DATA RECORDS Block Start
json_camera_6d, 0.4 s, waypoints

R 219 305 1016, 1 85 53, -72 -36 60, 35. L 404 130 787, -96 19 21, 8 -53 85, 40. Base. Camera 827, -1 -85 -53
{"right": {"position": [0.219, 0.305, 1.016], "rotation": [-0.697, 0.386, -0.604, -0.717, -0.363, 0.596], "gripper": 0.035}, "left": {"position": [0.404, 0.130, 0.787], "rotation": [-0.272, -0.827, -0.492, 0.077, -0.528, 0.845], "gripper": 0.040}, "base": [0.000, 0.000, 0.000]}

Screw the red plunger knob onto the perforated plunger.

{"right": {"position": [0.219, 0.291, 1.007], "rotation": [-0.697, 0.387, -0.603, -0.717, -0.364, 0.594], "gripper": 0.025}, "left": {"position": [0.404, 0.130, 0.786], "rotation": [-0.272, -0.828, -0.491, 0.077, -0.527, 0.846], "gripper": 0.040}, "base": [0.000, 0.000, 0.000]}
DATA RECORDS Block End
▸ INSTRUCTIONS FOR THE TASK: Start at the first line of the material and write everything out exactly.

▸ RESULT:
json_camera_6d, 0.4 s, waypoints

R 219 305 1016, 1 85 53, -72 -36 60, 35. L 404 130 787, -96 19 21, 8 -53 85, 40. Base. Camera 827, -1 -85 -53
{"right": {"position": [0.219, 0.305, 1.016], "rotation": [-0.697, 0.386, -0.604, -0.717, -0.363, 0.596], "gripper": 0.035}, "left": {"position": [0.404, 0.130, 0.787], "rotation": [-0.272, -0.827, -0.492, 0.077, -0.528, 0.845], "gripper": 0.040}, "base": [0.000, 0.000, 0.000]}

Screw the red plunger knob onto the perforated plunger.

{"right": {"position": [0.219, 0.291, 1.007], "rotation": [-0.697, 0.387, -0.603, -0.717, -0.364, 0.594], "gripper": 0.025}, "left": {"position": [0.404, 0.130, 0.786], "rotation": [-0.272, -0.828, -0.491, 0.077, -0.527, 0.846], "gripper": 0.040}, "base": [0.000, 0.000, 0.000]}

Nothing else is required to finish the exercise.